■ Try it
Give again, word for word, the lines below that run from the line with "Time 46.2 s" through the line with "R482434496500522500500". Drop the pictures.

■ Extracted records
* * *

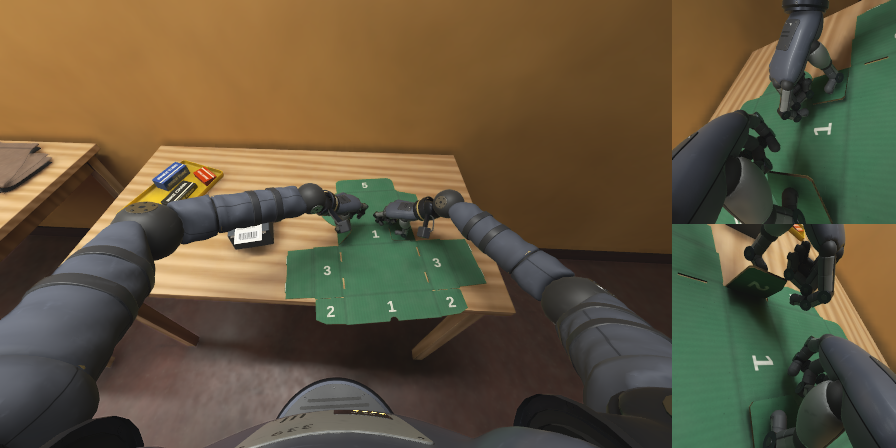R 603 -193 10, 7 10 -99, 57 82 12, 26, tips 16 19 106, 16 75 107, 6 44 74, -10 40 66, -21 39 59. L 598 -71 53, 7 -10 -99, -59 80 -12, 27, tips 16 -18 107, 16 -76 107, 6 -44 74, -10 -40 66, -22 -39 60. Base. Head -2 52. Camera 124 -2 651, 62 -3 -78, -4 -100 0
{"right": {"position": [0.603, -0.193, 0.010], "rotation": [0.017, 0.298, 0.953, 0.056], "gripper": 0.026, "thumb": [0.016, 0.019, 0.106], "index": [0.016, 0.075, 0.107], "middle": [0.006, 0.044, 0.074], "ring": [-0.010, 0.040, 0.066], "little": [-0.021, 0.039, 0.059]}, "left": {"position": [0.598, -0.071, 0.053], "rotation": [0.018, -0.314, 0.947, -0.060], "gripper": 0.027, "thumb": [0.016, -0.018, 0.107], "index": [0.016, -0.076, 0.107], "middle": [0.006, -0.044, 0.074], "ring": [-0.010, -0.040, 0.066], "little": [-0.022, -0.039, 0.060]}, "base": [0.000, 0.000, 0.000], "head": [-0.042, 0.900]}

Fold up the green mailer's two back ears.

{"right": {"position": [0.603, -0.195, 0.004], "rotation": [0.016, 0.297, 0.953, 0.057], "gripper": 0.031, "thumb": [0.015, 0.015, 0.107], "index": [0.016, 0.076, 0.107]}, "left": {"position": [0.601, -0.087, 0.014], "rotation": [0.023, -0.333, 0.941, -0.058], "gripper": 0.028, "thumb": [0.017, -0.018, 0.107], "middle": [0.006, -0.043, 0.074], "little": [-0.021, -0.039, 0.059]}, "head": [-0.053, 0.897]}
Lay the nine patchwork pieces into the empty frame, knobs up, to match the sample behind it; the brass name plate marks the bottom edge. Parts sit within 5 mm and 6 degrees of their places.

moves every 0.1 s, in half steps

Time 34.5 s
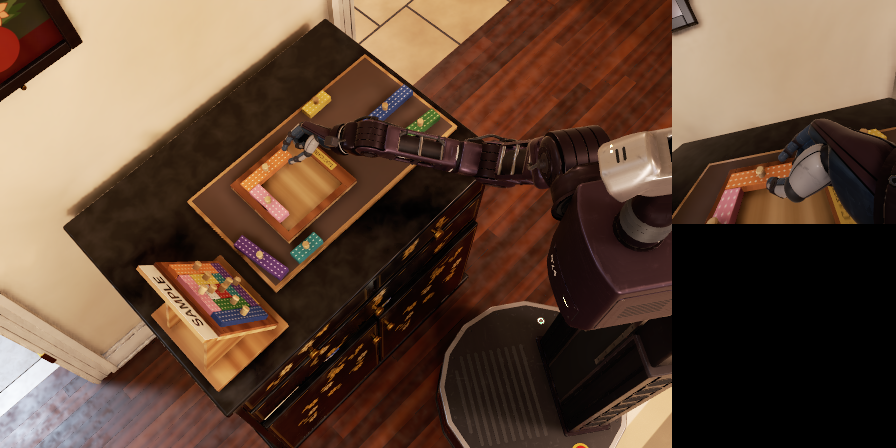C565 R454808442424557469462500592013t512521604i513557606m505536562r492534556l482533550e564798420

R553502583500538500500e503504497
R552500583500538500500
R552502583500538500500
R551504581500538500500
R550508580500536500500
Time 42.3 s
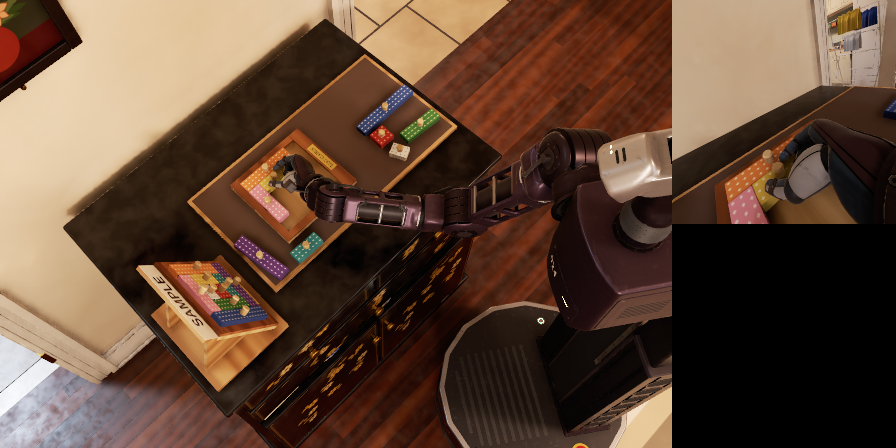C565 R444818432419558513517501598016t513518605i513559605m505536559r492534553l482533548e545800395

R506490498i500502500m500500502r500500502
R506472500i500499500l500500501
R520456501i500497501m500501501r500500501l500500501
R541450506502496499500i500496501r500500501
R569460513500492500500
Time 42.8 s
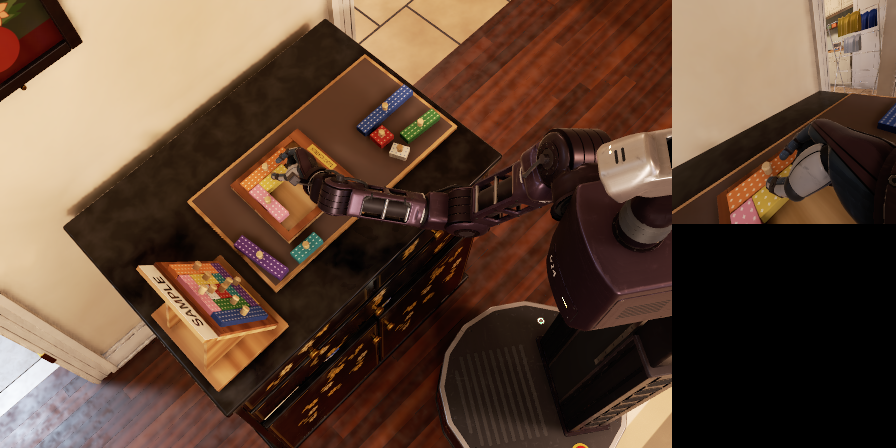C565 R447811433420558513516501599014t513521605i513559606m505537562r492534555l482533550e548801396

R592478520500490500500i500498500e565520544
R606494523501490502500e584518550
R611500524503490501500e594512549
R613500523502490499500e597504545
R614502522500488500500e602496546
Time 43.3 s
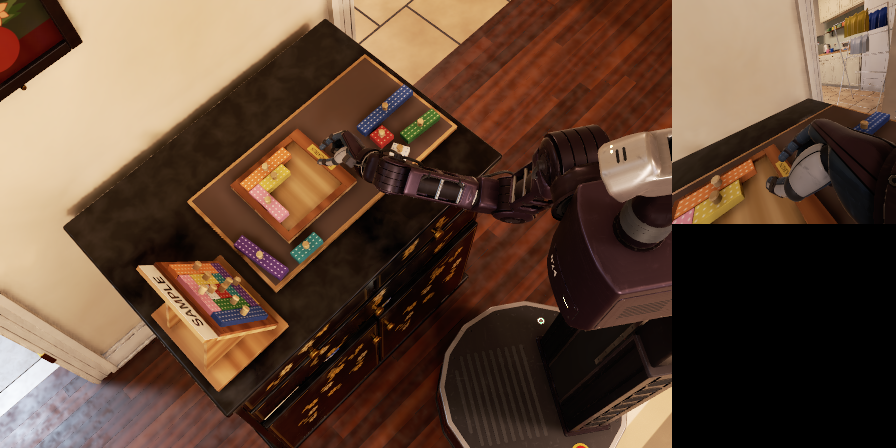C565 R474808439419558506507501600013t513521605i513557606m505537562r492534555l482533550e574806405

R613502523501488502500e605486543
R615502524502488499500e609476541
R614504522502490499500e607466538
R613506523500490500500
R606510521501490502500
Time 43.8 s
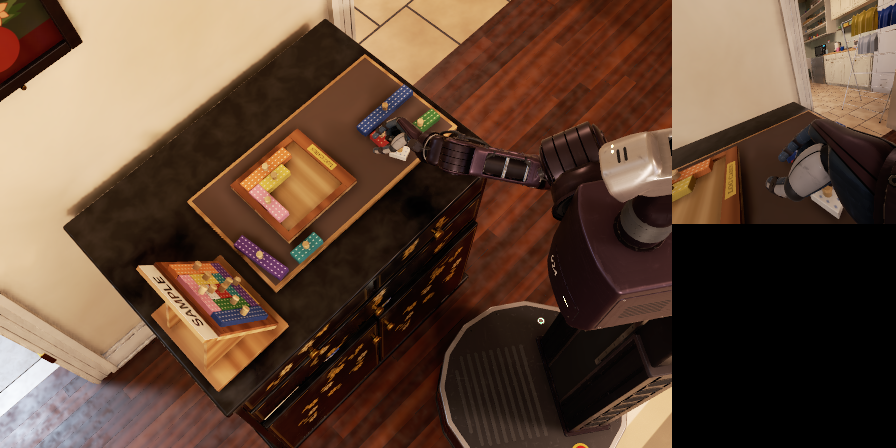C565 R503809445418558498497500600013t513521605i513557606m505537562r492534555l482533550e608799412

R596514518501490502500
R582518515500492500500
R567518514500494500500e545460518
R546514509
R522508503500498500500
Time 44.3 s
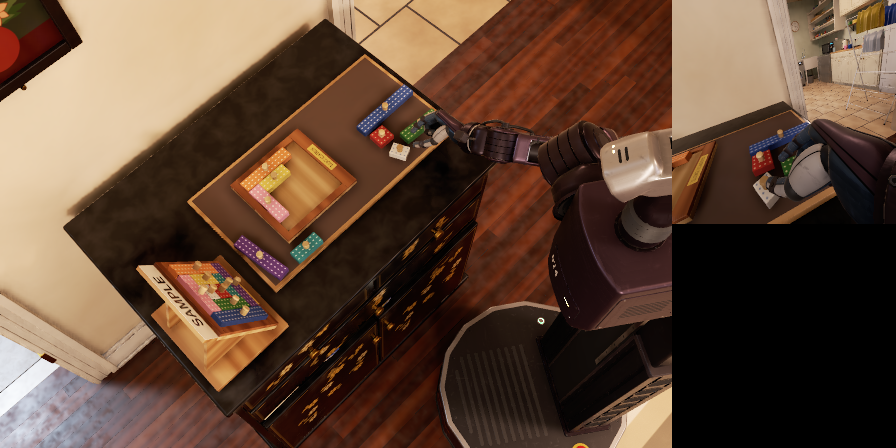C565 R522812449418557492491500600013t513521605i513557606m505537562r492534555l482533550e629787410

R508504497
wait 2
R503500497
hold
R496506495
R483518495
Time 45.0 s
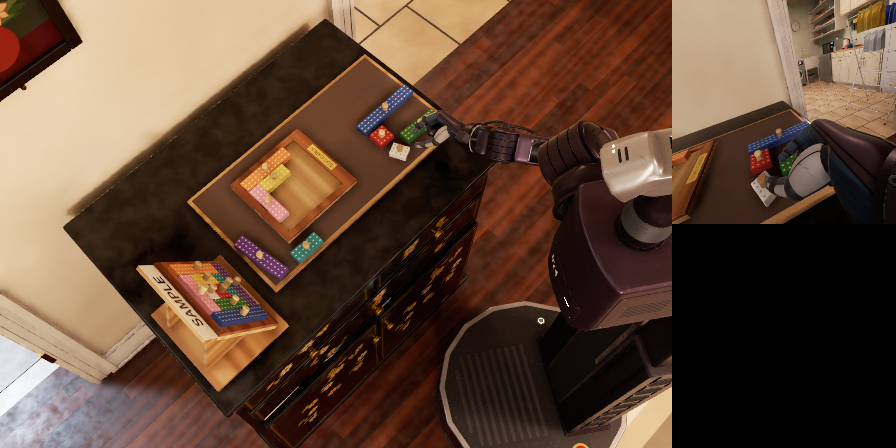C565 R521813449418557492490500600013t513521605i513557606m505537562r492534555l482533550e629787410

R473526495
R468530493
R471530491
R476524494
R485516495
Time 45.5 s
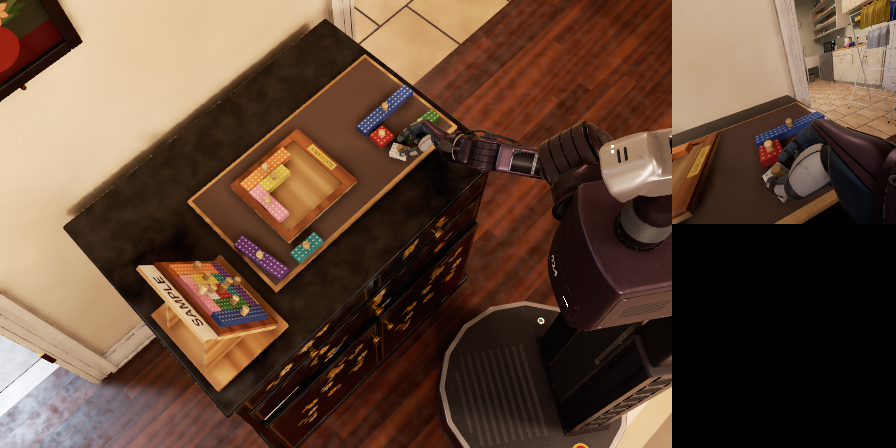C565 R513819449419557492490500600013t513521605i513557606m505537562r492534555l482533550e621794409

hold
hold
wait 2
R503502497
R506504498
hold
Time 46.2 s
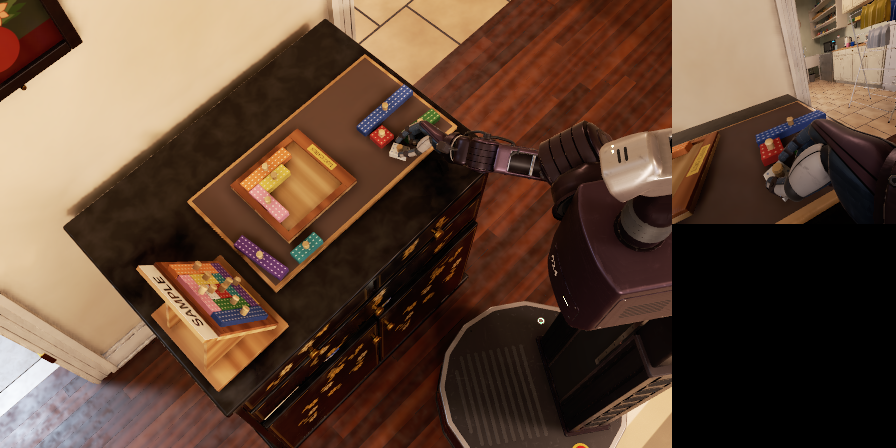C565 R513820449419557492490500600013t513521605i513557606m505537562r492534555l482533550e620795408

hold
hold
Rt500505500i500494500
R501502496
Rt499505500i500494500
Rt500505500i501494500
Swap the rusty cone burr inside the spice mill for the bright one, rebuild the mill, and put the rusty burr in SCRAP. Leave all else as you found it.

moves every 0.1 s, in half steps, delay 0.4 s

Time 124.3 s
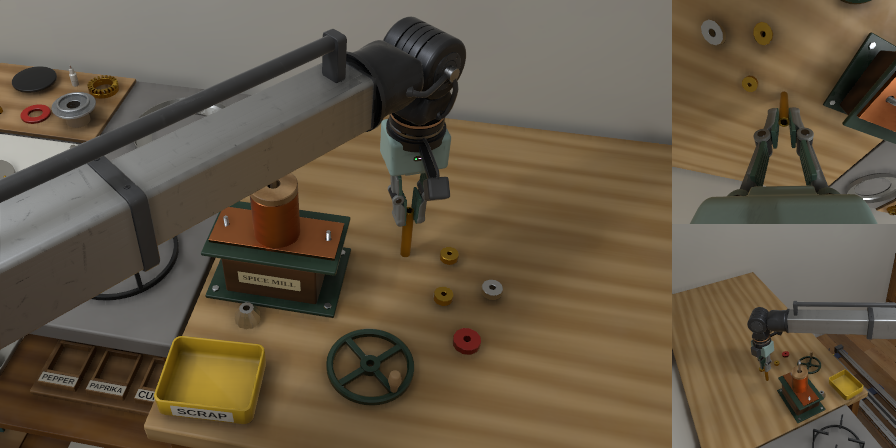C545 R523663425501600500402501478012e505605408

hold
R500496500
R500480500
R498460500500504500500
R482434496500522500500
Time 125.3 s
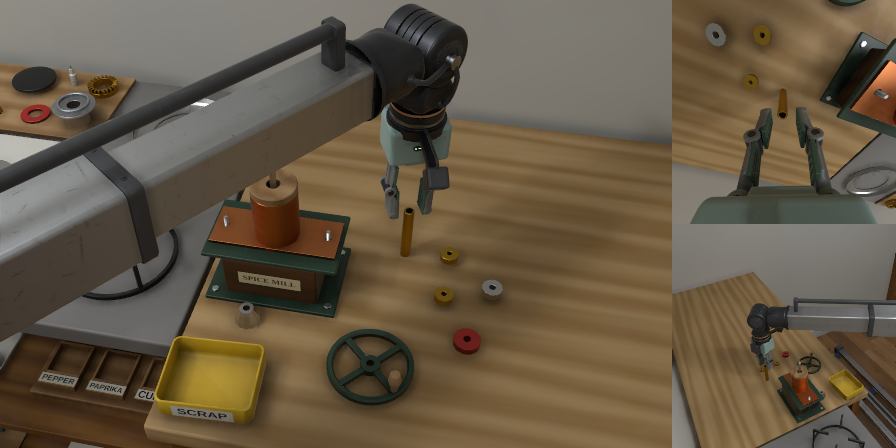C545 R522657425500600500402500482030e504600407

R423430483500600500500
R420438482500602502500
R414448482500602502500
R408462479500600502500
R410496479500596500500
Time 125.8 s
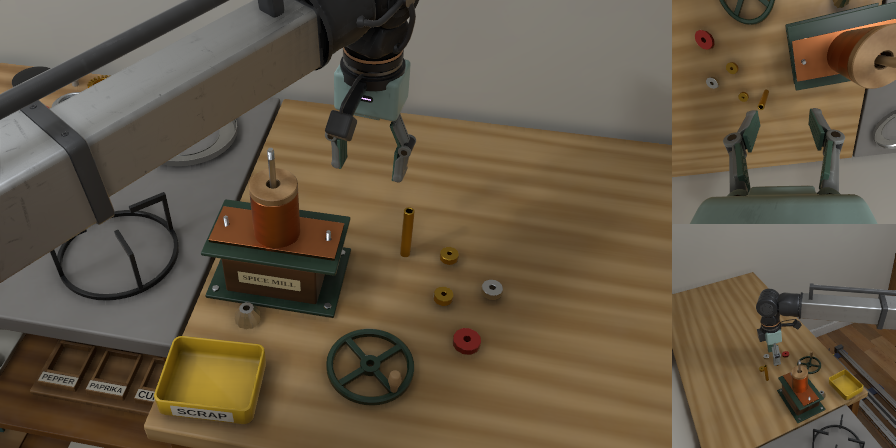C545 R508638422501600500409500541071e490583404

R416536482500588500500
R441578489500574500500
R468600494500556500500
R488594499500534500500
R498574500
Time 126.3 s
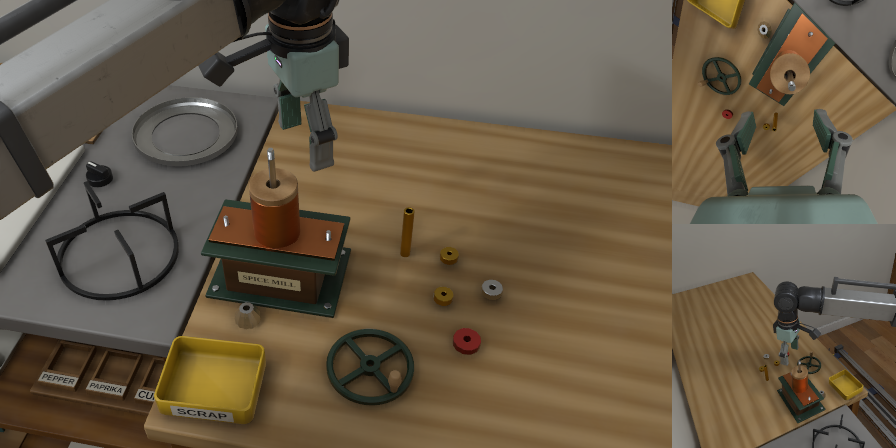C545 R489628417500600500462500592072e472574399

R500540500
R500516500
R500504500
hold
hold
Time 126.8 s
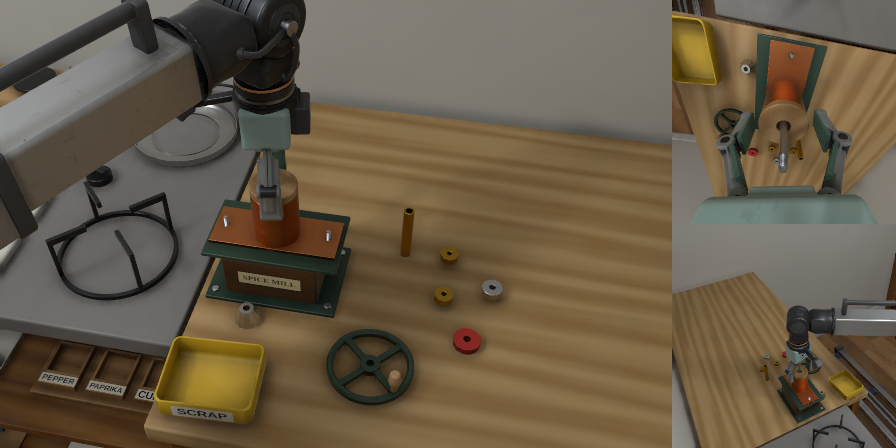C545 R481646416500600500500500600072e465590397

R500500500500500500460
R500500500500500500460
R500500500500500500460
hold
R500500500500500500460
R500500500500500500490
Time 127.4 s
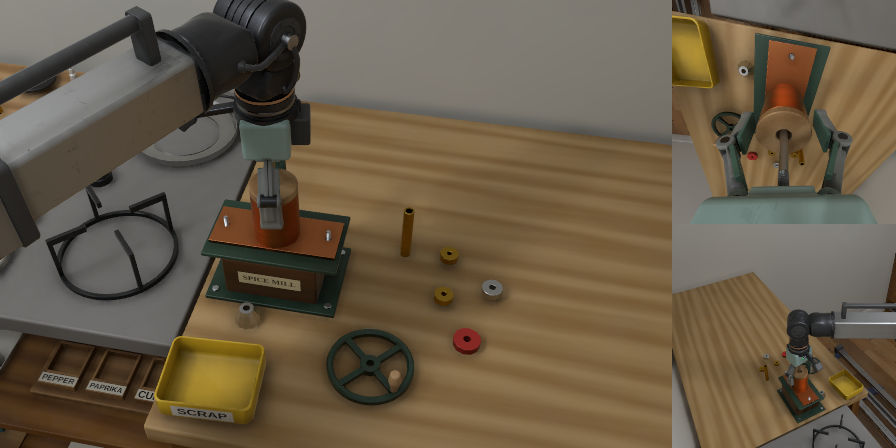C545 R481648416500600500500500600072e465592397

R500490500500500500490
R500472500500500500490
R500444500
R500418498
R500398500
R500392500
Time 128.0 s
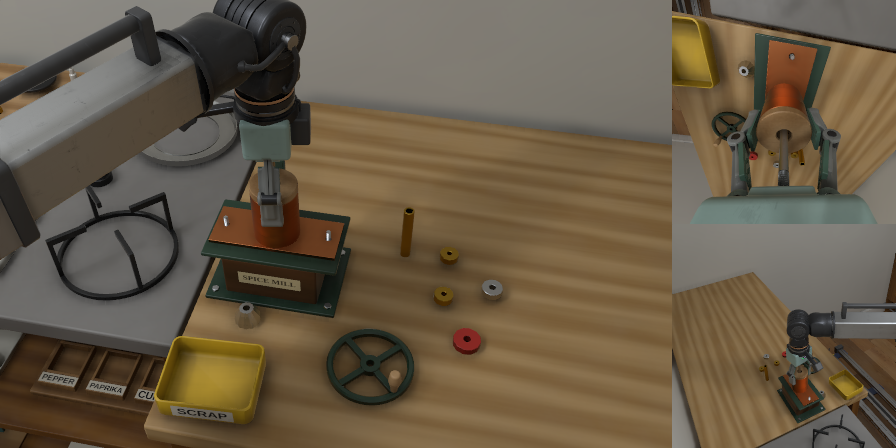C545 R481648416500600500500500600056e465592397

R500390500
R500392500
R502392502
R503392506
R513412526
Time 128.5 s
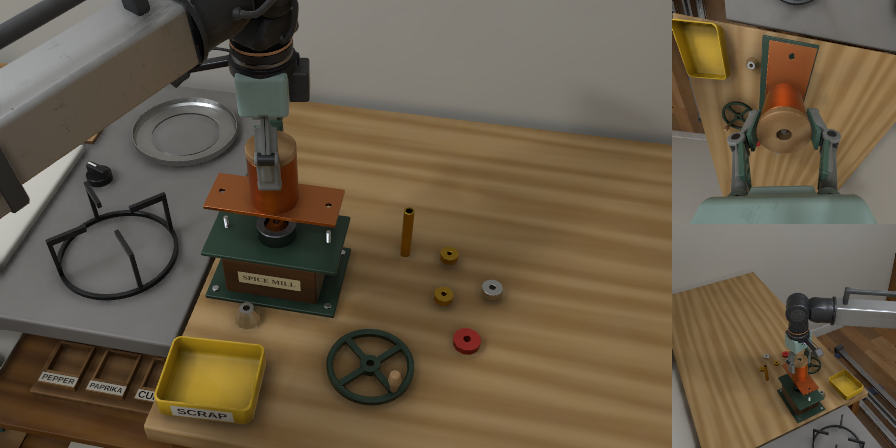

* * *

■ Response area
Time 46.2 s
C565 R513820449419557492490500600013t513521605i513557606m505537562r492534555l482533550e620795408

hold
hold
Rt500505500i500494500
R501502496
Rt499505500i500494500
Rt500505500i501494500
Swap the rusty cone burr inside the spice mill for the bright one, rebuild the mill, and put the rusty burr in SCRAP. Leave all else as you found it.

moves every 0.1 s, in half steps, delay 0.4 s

Time 124.3 s
C545 R523663425501600500402501478012e505605408

hold
R500496500
R500480500
R498460500500504500500
R482434496500522500500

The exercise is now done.